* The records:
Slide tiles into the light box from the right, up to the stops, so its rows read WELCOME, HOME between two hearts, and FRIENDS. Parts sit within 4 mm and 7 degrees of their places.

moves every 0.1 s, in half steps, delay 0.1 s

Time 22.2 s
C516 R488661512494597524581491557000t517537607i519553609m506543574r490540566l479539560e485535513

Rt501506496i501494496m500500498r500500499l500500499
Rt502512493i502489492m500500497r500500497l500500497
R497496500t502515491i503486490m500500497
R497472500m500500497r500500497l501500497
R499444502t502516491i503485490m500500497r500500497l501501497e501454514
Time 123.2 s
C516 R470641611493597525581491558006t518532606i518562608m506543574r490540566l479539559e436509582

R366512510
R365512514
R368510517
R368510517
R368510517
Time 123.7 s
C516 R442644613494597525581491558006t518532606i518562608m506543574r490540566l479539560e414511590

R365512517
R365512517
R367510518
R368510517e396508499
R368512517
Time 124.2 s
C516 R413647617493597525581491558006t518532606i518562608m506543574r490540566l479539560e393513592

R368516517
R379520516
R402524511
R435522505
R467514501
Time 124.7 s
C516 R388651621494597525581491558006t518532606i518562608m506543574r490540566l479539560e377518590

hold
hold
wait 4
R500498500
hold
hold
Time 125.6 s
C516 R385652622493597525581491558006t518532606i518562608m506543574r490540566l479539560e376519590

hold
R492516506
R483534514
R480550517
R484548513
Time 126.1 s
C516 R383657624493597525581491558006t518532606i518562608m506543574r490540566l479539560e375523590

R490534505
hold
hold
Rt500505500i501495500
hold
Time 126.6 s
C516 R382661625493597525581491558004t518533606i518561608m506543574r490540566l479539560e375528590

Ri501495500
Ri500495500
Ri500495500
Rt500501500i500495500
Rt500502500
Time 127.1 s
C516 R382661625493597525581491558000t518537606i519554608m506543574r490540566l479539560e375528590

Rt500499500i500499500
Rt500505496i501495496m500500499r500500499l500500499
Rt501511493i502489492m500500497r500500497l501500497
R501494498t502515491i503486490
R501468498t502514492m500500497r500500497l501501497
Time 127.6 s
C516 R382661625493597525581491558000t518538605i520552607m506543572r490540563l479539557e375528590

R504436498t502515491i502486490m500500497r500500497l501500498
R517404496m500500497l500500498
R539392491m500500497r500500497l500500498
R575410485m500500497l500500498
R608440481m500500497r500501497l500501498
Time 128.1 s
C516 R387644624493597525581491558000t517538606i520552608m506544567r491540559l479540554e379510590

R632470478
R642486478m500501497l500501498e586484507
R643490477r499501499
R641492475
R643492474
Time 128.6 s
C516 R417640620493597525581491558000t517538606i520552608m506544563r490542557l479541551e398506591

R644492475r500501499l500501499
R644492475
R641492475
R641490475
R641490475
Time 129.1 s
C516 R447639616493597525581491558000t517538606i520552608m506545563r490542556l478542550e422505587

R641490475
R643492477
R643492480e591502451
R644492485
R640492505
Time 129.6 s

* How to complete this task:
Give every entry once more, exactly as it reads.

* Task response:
Slide tiles into the light box from the right, up to the stops, so its rows read WELCOME, HOME between two hearts, and FRIENDS. Parts sit within 4 mm and 7 degrees of their places.

moves every 0.1 s, in half steps, delay 0.1 s

Time 22.2 s
C516 R488661512494597524581491557000t517537607i519553609m506543574r490540566l479539560e485535513

Rt501506496i501494496m500500498r500500499l500500499
Rt502512493i502489492m500500497r500500497l500500497
R497496500t502515491i503486490m500500497
R497472500m500500497r500500497l501500497
R499444502t502516491i503485490m500500497r500500497l501501497e501454514
Time 123.2 s
C516 R470641611493597525581491558006t518532606i518562608m506543574r490540566l479539559e436509582

R366512510
R365512514
R368510517
R368510517
R368510517
Time 123.7 s
C516 R442644613494597525581491558006t518532606i518562608m506543574r490540566l479539560e414511590

R365512517
R365512517
R367510518
R368510517e396508499
R368512517
Time 124.2 s
C516 R413647617493597525581491558006t518532606i518562608m506543574r490540566l479539560e393513592

R368516517
R379520516
R402524511
R435522505
R467514501
Time 124.7 s
C516 R388651621494597525581491558006t518532606i518562608m506543574r490540566l479539560e377518590

hold
hold
wait 4
R500498500
hold
hold
Time 125.6 s
C516 R385652622493597525581491558006t518532606i518562608m506543574r490540566l479539560e376519590

hold
R492516506
R483534514
R480550517
R484548513
Time 126.1 s
C516 R383657624493597525581491558006t518532606i518562608m506543574r490540566l479539560e375523590

R490534505
hold
hold
Rt500505500i501495500
hold
Time 126.6 s
C516 R382661625493597525581491558004t518533606i518561608m506543574r490540566l479539560e375528590

Ri501495500
Ri500495500
Ri500495500
Rt500501500i500495500
Rt500502500
Time 127.1 s
C516 R382661625493597525581491558000t518537606i519554608m506543574r490540566l479539560e375528590

Rt500499500i500499500
Rt500505496i501495496m500500499r500500499l500500499
Rt501511493i502489492m500500497r500500497l501500497
R501494498t502515491i503486490
R501468498t502514492m500500497r500500497l501501497
Time 127.6 s
C516 R382661625493597525581491558000t518538605i520552607m506543572r490540563l479539557e375528590

R504436498t502515491i502486490m500500497r500500497l501500498
R517404496m500500497l500500498
R539392491m500500497r500500497l500500498
R575410485m500500497l500500498
R608440481m500500497r500501497l500501498
Time 128.1 s
C516 R387644624493597525581491558000t517538606i520552608m506544567r491540559l479540554e379510590

R632470478
R642486478m500501497l500501498e586484507
R643490477r499501499
R641492475
R643492474
Time 128.6 s
C516 R417640620493597525581491558000t517538606i520552608m506544563r490542557l479541551e398506591

R644492475r500501499l500501499
R644492475
R641492475
R641490475
R641490475
Time 129.1 s
C516 R447639616493597525581491558000t517538606i520552608m506545563r490542556l478542550e422505587

R641490475
R643492477
R643492480e591502451
R644492485
R640492505
Time 129.6 s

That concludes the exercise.